Violência à intimidade – Grampo não pode ser fundamentado em denúncia anônima

por Aline Pinheiro

A Constituição Federal dispõe, expressamente, que o sigilo da comunicação telefônica é inviolável, salvo em raras exceções. E denúncia anônima não se encaixa em nenhuma dessas exceções, segundo o Superior Tribunal de Justiça. A 5ª Turma do STJ barrou um inquérito policial que corria todo baseado em escutas telefônicas, motivadas única e exclusivamente por uma denúncia anônima.

O entendimento foi unânime na Turma. Os ministros consideraram ilícitas todas as provas obtidas a partir das escutas. No entanto, dois ministros foram além. Para eles, todo o inquérito policial tinha de ser trancado. Ficaram vencidos. O relator, ministro Arnaldo Esteves Lima, votou pela manutenção do inquérito, ainda que sem mais nenhuma prova, e foi acompanhado pela maioria.

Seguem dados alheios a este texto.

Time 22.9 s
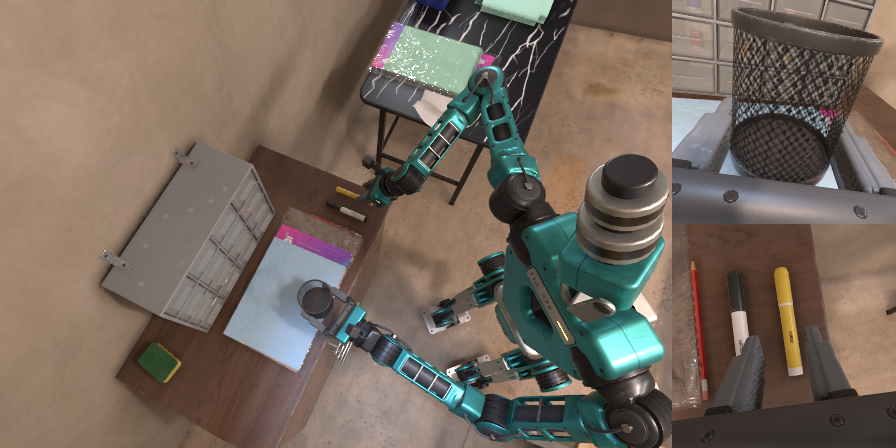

De acordo com os autos, a investigação contra um empresário começou a partir de denúncia anônima de sonegação fiscal, lavagem de dinheiro e corrupção. A primeira medida adotada foi a quebra do sigilo telefônico do acusado. De acordo com a defesa do empresário, bastou essa acusação para que ele fosse vítima de uma “verdadeira devassa na [sua] intimidade”. A partir das escutas, foram apreendidos documentos e objetos pessoais na casa dele.

A 5ª Turma do STJ discutiu, primeiro, se é possível instaurar um inquérito policial com base em denúncia anônima. A Turma entendeu que sim, já que, ainda que anônima, a Polícia tem que investigar a acusação. No entanto, nas palavras do relator: “embora apta para justificar a instauração do inquérito policial, a denúncia anônima não é suficiente a ensejar a quebra de sigilo telefônico”.

O relator, ministro Arnaldo Esteves Lima, explicou que a Lei 9.296/96, que trata das escutas telefônicas, estabelece, no inciso I do artigo 2º, que “não será admitida a interceptação de comunicações telefônicas quando (…) não houver indícios razoáveis da autoria ou participação em infração penal”. Para o ministro, a denúncia anônima não é prova de autoria, mas apenas “mera notícia dirigida por pessoa sem nenhum compromisso com a veracidade do conteúdo de suas informações, haja vista que a falta de identificação inviabiliza, inclusive, a sua responsabilização pela prática caluniosa”.

O ministro também votou pela aplicação do princípio dos frutos de árvore envenenada, ou seja, se a prova principal é ilícita, todas as que derivaram dela também são. Como a escuta foi a primeira providência tomada para investigar, todas as outras provas estão contaminadas e têm de ser desconsideradas.

O relator, no entanto, não trancou o inquérito policial. Explicou: “Tenho por temerário fulminar o inquérito policial em questão tão-somente em virtude da ilicitude da primeira diligência realizada”. E completou: “Desde a lavratura do acórdão impugnado até a presente data é possível que tenha ocorrido coleta de alguma prova nova e independente, levada, por exemplo, por pessoa estranha à Polícia e ao Ministério Público, ou seja, sem conhecimento do teor das escutas telefônicas”.